Of course, the PCI Express bus can be restricted so that existing standards can continue to be provided with new processors and peripherals. However, to make full use of the performance of new and future devices, it is time to think about new embedded computing standards. This also opens up the opportunity to dispose of a few legacy issues, for example, with I/O interfaces, and therefore to integrate new technologies – in other words, to take advantage of all the freedoms offered on the proverbial “greenfield”. For example, with COM HD, PICMG has started to work on a new high-end module concept.

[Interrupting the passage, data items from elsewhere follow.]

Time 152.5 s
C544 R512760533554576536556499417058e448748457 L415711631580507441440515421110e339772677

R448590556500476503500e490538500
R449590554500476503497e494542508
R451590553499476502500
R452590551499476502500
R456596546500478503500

The opportunities opened up by new module standards are not limited to the integration of new high-speed buses and interfaces, but also encompasses other upgrade options, for example, for mass storage. However, expansion sockets for artificial intelligence (AI) accelerators are also conceivable. The topic of AI has so far mainly been with regard to data centers and the cloud. But numerous experts are convinced that it is necessary to have the intelligence in the edge, in other words, in the embedded system on site – big data is then downstream on the next level. This means that quality at the edge is decisive – which is good for suppliers in the field of embedded computing, because the edge is typically their systems.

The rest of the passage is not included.